Best-in-class holistic energy management solutions consume this information and turn it into energy and thermal maps of individual server rooms and data centers. Combined with control capabilities such as power capping and dynamic server frequency adjustments, the aggregated intelligence is helping data center and facilities teams better understand and manage energy costs, and make better decisions.
For example, the real-time power data improves capacity planning. In the past, IT had to rely on the manufacturer’s specifications for peak power, estimate a de-rated power specification, or carry out bench tests with simulated workloads. With logged power consumption data gathered from production servers, IT can now more confidently and aggressively provision new servers and racks. Power capping capabilities, another feature available with today’s modern servers, can be applied to make sure that the more densely populated racks do not exceed the maximums. Without the risk of subjecting equipment to damaging power spikes, the higher rack densities ultimately reduce the number of required racks as well as floor space and cooling.
Besides more accurate capacity planning, making use of the available power, temperature, and airflow status supports improved:
- Better data center operations. Besides identifying hot spots, thermal maps can point out overly cooled aisles. IT and facilities teams can also take advantage of increased visibility of power and temperature behaviors to adjust the ambient temperature in server rooms. Since a single degree increase translates to significant annual savings in term of cooling costs, many data centers are embracing hotter room levels, especially since modern servers and data center equipment is rated for higher temperatures.
- Asset utilization/consolidation. Power consumption patterns can highlight “ghost” servers or those servers that are idle or under-utilized. Since an idle server draws approximately 50% of its maximum specified power requirements, being able to evaluate server utilization patterns can lead to major savings. IT teams can consolidate servers or introduce on-the-fly adjustments to put idle servers into more power-conserving sleep modes.
- Workload scheduling. Job scheduling, even within highly virtualized environments, can be carried out while considering the impacts on overall power consumption. Power-aware virtual machine migration and job assignments support more energy-efficient operations, and raise awareness of the energy costs associated with individual tasks or organizations’ workloads.
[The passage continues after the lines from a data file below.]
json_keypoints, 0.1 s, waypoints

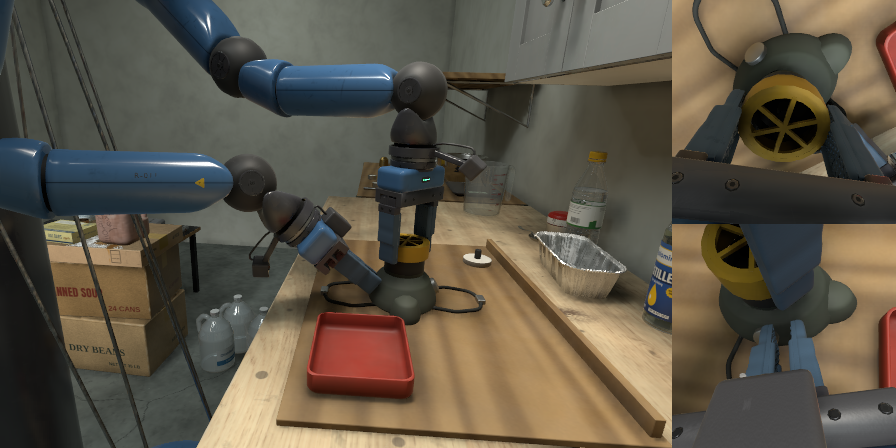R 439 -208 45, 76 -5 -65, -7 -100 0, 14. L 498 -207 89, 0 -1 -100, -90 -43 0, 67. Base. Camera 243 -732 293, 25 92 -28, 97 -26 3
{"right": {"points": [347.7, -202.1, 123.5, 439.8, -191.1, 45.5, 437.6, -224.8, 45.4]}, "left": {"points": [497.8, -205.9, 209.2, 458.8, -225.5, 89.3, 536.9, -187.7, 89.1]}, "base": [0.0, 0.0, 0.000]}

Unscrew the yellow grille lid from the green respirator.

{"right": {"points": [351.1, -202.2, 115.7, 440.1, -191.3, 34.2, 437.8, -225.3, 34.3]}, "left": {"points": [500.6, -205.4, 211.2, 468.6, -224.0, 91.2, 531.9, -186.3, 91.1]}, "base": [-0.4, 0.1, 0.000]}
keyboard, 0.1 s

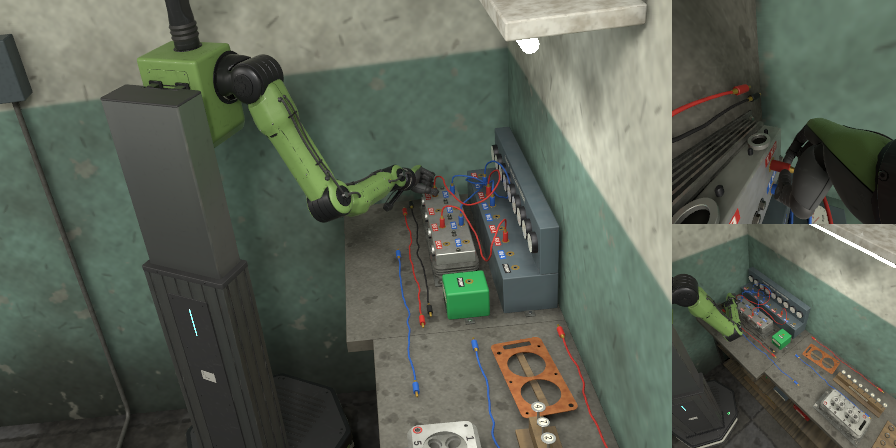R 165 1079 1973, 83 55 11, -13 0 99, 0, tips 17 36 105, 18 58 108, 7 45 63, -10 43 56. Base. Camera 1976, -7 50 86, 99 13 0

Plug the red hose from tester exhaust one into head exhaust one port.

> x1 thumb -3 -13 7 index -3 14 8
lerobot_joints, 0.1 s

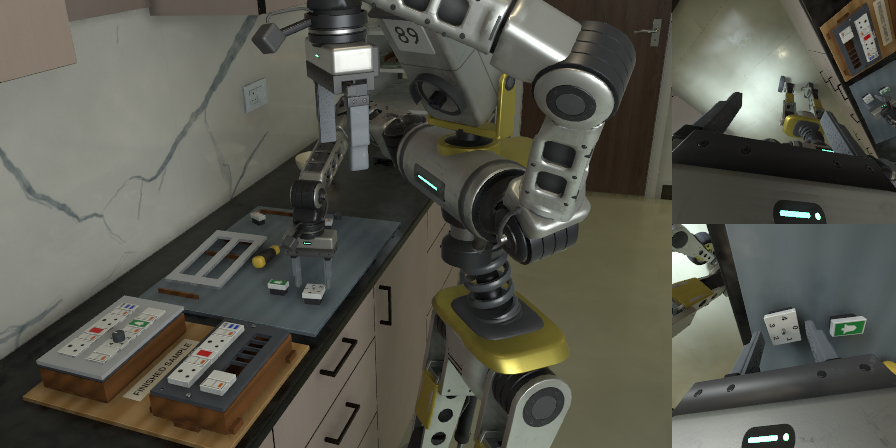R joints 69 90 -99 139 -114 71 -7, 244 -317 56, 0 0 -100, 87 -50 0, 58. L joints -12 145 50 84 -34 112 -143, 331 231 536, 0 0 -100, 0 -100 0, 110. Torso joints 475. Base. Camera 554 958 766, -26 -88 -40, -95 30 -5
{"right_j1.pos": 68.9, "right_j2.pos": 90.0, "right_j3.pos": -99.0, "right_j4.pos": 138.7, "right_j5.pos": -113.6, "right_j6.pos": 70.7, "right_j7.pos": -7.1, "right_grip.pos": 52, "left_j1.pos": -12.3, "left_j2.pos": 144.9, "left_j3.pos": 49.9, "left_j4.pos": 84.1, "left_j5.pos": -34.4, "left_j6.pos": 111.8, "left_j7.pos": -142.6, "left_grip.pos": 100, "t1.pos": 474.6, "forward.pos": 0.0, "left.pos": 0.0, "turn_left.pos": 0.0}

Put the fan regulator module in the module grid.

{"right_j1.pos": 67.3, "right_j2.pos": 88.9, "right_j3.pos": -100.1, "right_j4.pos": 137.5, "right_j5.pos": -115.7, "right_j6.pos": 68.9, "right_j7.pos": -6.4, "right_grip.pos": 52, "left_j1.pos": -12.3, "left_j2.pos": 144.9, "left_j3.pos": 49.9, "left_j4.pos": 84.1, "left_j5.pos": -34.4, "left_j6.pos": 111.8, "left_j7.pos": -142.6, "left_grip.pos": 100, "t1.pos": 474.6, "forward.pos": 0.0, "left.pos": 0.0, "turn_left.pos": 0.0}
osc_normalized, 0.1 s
- Equipment lifespan optimization. Real-time thermal maps vividly highlight hot spots, and put IT in a proactive position for avoiding any damage to the most heavily loaded and mission critical servers. The same power capping features that help protect densely populated racks can also mitigate thermal issues that would otherwise damage or shorten the life of servers and other data center equipment. Alternatively, IT and facilities can adjust cooling and airflow systems to address and eliminate the hot spots or shift workloads to avoid them.
- Business continuity. Armed with a better understanding of the actual power requirements associated with various services, systems, or groups of users, IT can adjust disaster recovery plans to more intelligently allocate back-up resources or shift workloads during outages. More intelligently allocating power can extend the life of back-up power supplies by up to 25% based on actual experiences reported by many data center operators.
- SLA management. IT can establish power policies that guarantee the optimal execution of the high-priority services. Automatic threshold management can flag when systems, racks, or rows are approaching limits, giving IT the ability to proactively adjust resources before limits impact service levels.
- Avoidance of peak-period utility rates. Many large companies distribute data centers geographically to deliver the best possible service to each location. With visibility of the power consumption patterns, IT has the cost-reducing option of scheduling some workloads remotely to take advantage of off-peak power rates.
MORE CONTROL — LOWER OPEX
These are some of the many ways that data center teams are applying automation and middleware technology to gain more agility and control of data center resources. IT and facilities are better able to adjust and allocate data center assets while simultaneously reducing the energy costs for the data center.
At a higher level, software instrumentation for power and temperature monitoring is also being used to adjust power management policies for groups of servers, racks, rows, rooms, and entire data centers. The information helps shape “green” initiatives and conservation efforts. Some data centers also apply power data to more accurately charge-back services. Based on published results and surveys, intelligent energy management solutions are yielding 20% to 40% reductions in OPEX by eliminating energy waste alone.
Note that the improved agility and cost reductions are not the result of monitoring alone. As mentioned previously, the latest generations of data center equipment also make it possible to remotely adjust key parameters. For example, IT can dynamically adjust the internal power states and processor operating frequencies of data center servers.
While predominantly employed by IT, the software instrumentation that feeds power and temperature data into consoles and dashboards provides a visual, intuitive summary of environmental conditions that also helps facilities teams. The aggregated information, in fact, enhances collaboration between IT and facilities teams to better align infrastructure and building planning and management.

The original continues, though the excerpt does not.